NOT FOR PUBLICATION FILED UNITED STATES COURT OF APPEALS MAR 12 2020 MOLLY C. DWYER, CLERK U.S. COURT OF APPEALS FOR THE NINTH CIRCUIT

BARUCH YEHUDA ZIV BRILL, et al., No. 18-16862

Plaintiffs-Appellants, D.C. No. 3:15-cv-04916-JD

v. MEMORANDUM* CHEVRON CORPORATION, a Delaware Corporation,

Defendant-Appellee.

Appeal from the United States District Court for the Northern District of California James Donato, District Judge, Presiding

Submitted February 14, 2020** San Francisco, California

Before: RAWLINSON and CALLAHAN, Circuit Judges, and S. MURPHY,*** District Judge.

* This disposition is not appropriate for publication and is not precedent except as provided by Ninth Circuit Rule 36-3.

** The panel unanimously concludes this case is suitable for decision without oral argument. See Fed. R. App. P. 34(a)(2).

*** The Honorable Stephen J. Murphy, III, United States District Judge for the Eastern District of Michigan, sitting by designation. 1 Appellants, 18 United States nationals and 298 foreign nationals, brought the

present action against Chevron and claimed that surcharges from Chevron’s

purchase of Iraqi crude oil were remitted to Saddam Hussein, who used the funds

to finance terrorist activity in Israel from 2000 to 2002. That activity allegedly

harmed Appellants and their family members who now appeal the district court’s

order dismissing the second amended complaint for failing to state a cognizable

claim.

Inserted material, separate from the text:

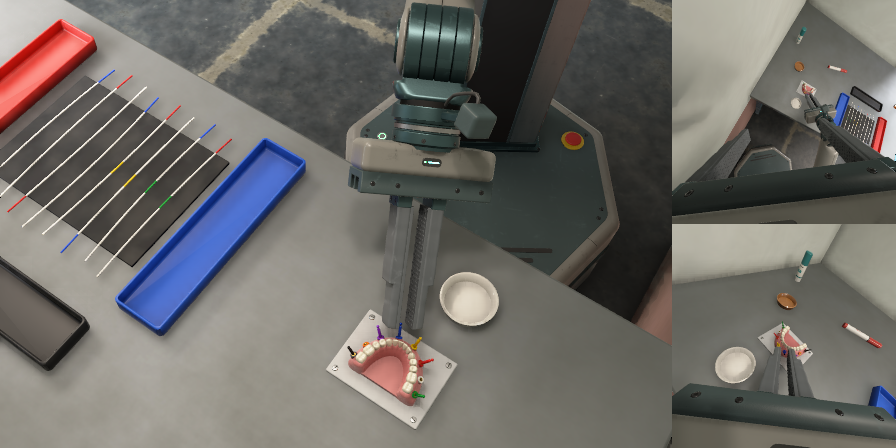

We have jurisdiction under 28 U.S.C. § 1291 and review de novo. Carlin v.

DairyAmerica, Inc., 705 F.3d 856, 866 (9th Cir. 2013).

1. Chevron’s purchases of crude oil from a third-party seller, as alleged,

do not constitute acts of international terrorism as defined by 18 U.S.C. § 2333(a).

The mere fact that oil purchases allegedly included kickbacks that violated United

Nations-imposed sanctions did not make the purchases terrorist acts. Appellants

failed to plausibly allege that their injuries were “by reason of” Chevron’s oil

purchases, which requires a proximate causation showing and “a showing of at

least some direct relationship between [Chevron’s] acts and [Appellants’] injuries.”

Fields v. Twitter, Inc., 881 F.3d 739, 744, 748 (9th Cir. 2018).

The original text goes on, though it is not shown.